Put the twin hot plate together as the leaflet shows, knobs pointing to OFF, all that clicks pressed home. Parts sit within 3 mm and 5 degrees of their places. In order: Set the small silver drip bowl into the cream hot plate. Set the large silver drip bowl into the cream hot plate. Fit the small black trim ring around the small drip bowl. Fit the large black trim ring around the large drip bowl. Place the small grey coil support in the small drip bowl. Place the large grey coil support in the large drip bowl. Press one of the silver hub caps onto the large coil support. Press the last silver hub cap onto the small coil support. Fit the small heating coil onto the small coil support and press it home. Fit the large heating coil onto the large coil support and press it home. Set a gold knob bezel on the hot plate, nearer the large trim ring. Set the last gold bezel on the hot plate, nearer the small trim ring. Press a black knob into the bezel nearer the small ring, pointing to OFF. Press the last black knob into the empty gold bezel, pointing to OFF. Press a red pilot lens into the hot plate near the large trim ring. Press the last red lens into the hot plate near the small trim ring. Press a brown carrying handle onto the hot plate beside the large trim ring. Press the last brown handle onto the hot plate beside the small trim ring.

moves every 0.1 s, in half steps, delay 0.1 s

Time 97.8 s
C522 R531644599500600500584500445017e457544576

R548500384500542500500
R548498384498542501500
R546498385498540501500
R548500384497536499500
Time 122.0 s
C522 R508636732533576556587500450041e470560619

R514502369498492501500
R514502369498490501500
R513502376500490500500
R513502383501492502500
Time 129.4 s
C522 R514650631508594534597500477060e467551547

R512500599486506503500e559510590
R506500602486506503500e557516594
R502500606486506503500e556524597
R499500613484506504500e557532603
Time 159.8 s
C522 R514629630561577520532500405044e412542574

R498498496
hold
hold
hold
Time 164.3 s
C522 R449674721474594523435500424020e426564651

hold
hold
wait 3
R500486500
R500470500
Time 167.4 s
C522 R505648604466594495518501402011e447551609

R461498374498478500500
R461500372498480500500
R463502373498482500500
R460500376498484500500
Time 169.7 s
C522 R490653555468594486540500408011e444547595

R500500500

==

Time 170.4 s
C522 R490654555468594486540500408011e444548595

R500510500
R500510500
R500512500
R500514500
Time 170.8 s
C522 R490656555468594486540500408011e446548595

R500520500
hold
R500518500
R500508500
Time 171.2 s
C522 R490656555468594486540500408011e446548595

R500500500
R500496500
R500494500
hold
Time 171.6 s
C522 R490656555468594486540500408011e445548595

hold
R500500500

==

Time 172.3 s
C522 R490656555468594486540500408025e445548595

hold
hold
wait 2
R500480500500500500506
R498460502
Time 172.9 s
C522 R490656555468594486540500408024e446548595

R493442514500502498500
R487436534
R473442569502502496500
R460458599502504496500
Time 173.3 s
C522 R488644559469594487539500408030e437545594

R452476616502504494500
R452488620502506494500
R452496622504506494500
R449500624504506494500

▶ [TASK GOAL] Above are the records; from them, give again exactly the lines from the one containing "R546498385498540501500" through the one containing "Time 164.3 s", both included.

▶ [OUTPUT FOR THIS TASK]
R546498385498540501500
R548500384497536499500
Time 122.0 s
C522 R508636732533576556587500450041e470560619

R514502369498492501500
R514502369498490501500
R513502376500490500500
R513502383501492502500
Time 129.4 s
C522 R514650631508594534597500477060e467551547

R512500599486506503500e559510590
R506500602486506503500e557516594
R502500606486506503500e556524597
R499500613484506504500e557532603
Time 159.8 s
C522 R514629630561577520532500405044e412542574

R498498496
hold
hold
hold
Time 164.3 s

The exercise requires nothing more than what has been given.